Dhar Thosis. The City of Golems, they called it, although there were hardly any here and the name belonged better to Xican with its Stoneguard.
The Watcher looked past Dul Matha to the larger but much lower island a little way beyond it, Vul Tara, known as the Pilgrims’ Island because visitors to the shrine always came that way if they arrived by ship. It was a fortress now, armed with bolt throwers and black-powder and lightning cannon, but the shelters remained, the refuges and the hostels. Unclean godliness remained scattered across Vul Tara, despite its weapons. He couldn't see the seaward side from the top of the Divine Bridge, but that was where sheer-walled monasteries rested on the tops of low black cliffs, and on the lower parts of the island poor pilgrims still came to pray to the relics from the shrine that Ten Tazei once built on the top of the Kraitu's Bones.
The pilgrims’ ships would have anchored where ships still anchored now, in the sheltered open water between the shore, Dul Matha, Vul Tara, and the third and largest island, the Eye of the Sea Goddess where the sea titans slept and where Senxian's administrators and sea captains now lived, each in their own palace with their own kwens and t'varrs and hsians, servants and soldiers and slaves. A whole island of palaces now, each striving to surpass its neighbours, but it had not been so back in the time of the shrine.
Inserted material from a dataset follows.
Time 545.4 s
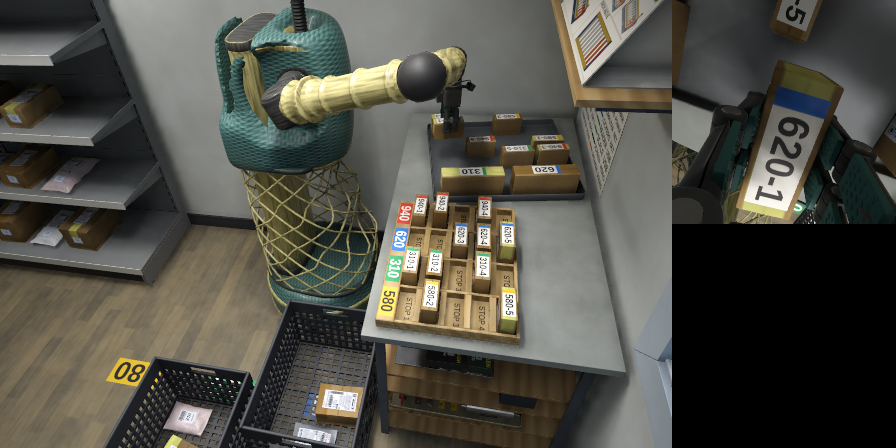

They called the island the Eye of the Sea Goddess but they should have made it her nose because that was the shape of it from far away, rising gently from the sea beside the shore, curving up ever sharper to a rounded summit that fell away to a sudden sheer nothing from a thousand feet in the air. Sprawling stone villas loosely jostled one another down by the sea, while at the top rose a forest of gold-glass towers, packed together like slaves in a gondola. The towers were the richer palaces. Few could afford a home built by enchanters.